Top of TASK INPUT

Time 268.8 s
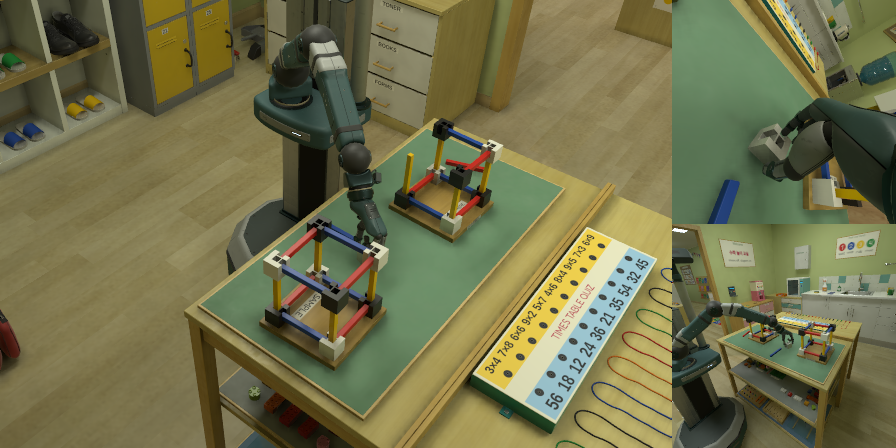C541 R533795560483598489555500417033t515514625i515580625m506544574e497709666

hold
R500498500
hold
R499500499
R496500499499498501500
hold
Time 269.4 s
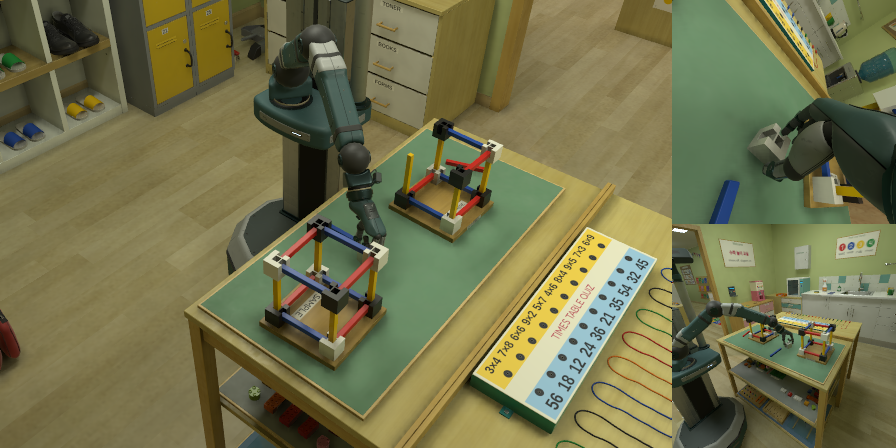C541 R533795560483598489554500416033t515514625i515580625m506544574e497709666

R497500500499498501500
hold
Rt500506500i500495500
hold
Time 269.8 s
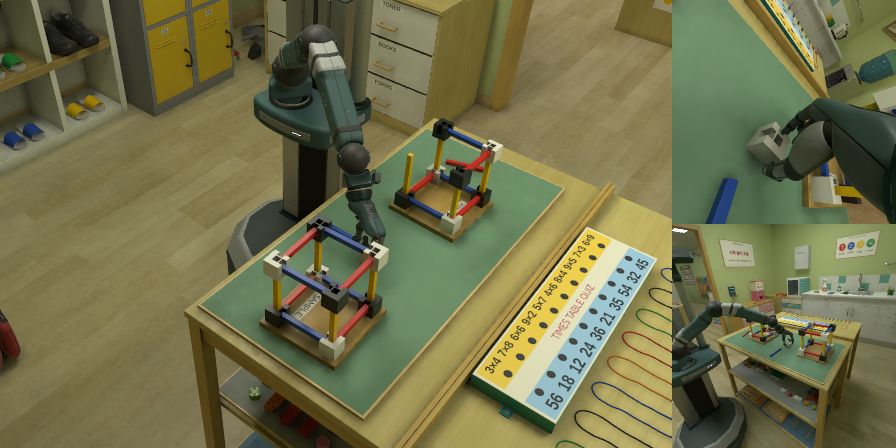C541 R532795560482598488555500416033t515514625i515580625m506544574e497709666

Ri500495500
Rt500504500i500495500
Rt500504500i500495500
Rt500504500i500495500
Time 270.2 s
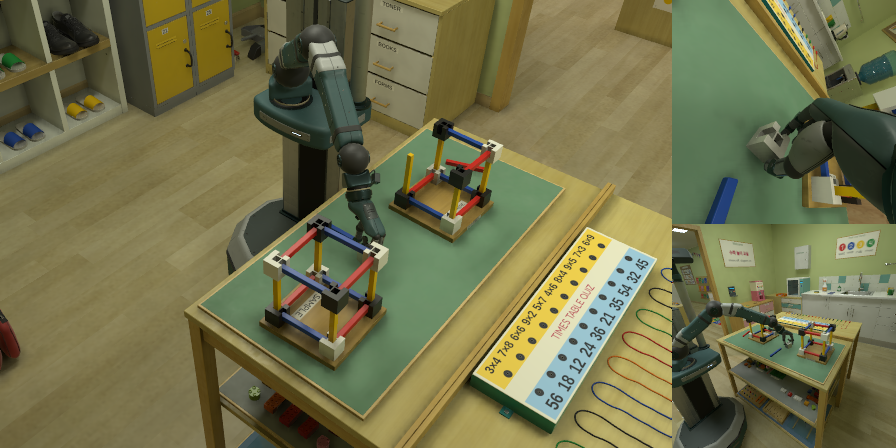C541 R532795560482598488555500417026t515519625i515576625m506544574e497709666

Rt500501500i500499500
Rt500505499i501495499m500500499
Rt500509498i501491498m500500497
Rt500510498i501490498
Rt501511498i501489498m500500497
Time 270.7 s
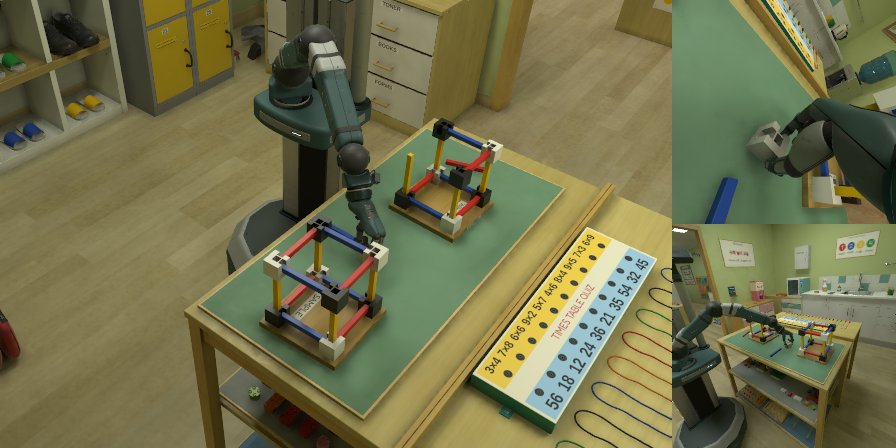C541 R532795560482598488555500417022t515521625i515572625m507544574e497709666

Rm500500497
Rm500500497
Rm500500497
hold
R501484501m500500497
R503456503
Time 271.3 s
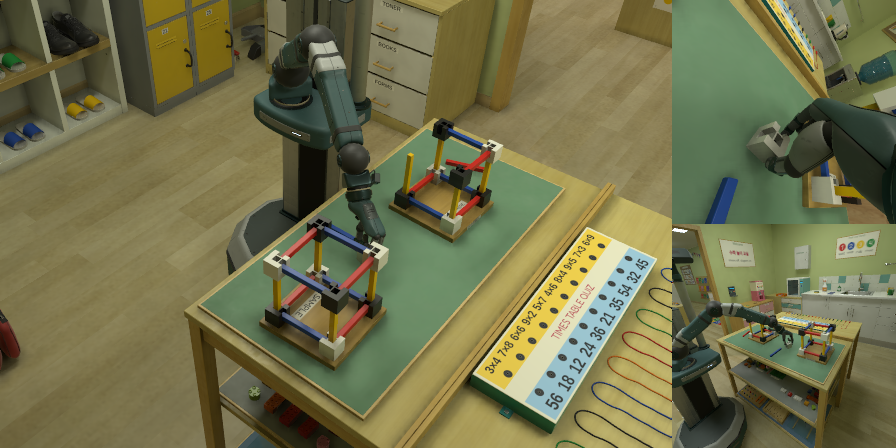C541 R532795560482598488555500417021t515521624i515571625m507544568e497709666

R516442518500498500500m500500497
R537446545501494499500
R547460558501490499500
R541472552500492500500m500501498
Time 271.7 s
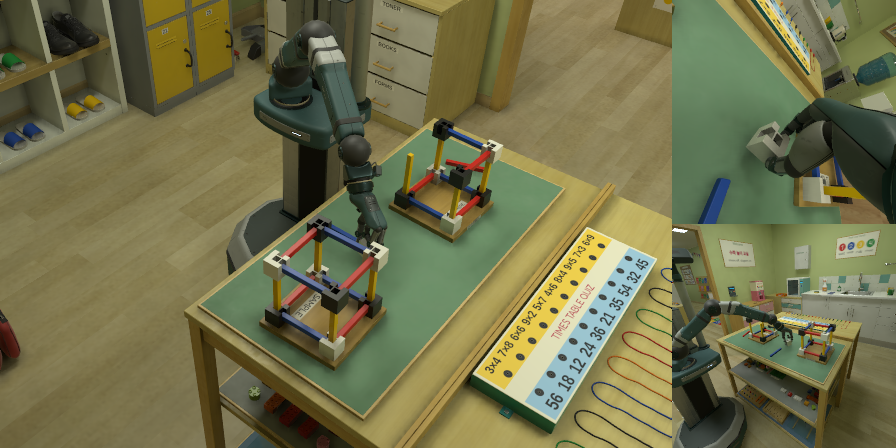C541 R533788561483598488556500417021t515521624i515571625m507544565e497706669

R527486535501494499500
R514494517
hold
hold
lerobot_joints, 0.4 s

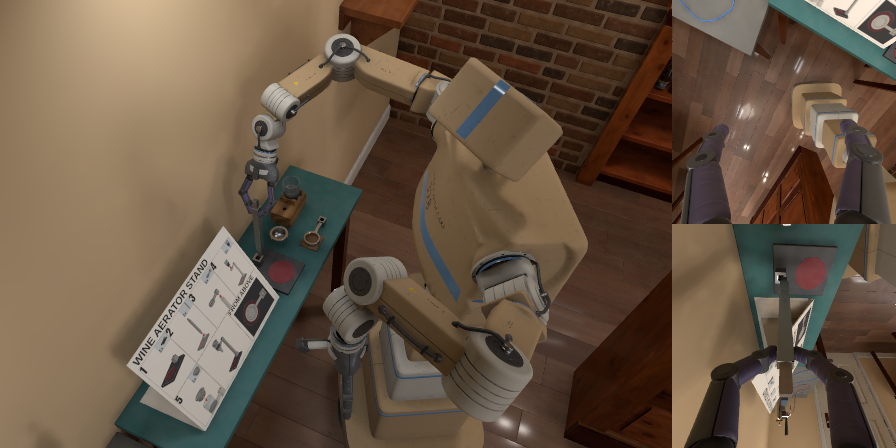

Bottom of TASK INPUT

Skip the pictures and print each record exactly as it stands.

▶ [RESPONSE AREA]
Time 268.8 s
C541 R533795560483598489555500417033t515514625i515580625m506544574e497709666

hold
R500498500
hold
R499500499
R496500499499498501500
hold
Time 269.4 s
C541 R533795560483598489554500416033t515514625i515580625m506544574e497709666

R497500500499498501500
hold
Rt500506500i500495500
hold
Time 269.8 s
C541 R532795560482598488555500416033t515514625i515580625m506544574e497709666

Ri500495500
Rt500504500i500495500
Rt500504500i500495500
Rt500504500i500495500
Time 270.2 s
C541 R532795560482598488555500417026t515519625i515576625m506544574e497709666

Rt500501500i500499500
Rt500505499i501495499m500500499
Rt500509498i501491498m500500497
Rt500510498i501490498
Rt501511498i501489498m500500497
Time 270.7 s
C541 R532795560482598488555500417022t515521625i515572625m507544574e497709666

Rm500500497
Rm500500497
Rm500500497
hold
R501484501m500500497
R503456503
Time 271.3 s
C541 R532795560482598488555500417021t515521624i515571625m507544568e497709666

R516442518500498500500m500500497
R537446545501494499500
R547460558501490499500
R541472552500492500500m500501498
Time 271.7 s
C541 R533788561483598488556500417021t515521624i515571625m507544565e497706669

R527486535501494499500
R514494517
hold
hold
lerobot_joints, 0.4 s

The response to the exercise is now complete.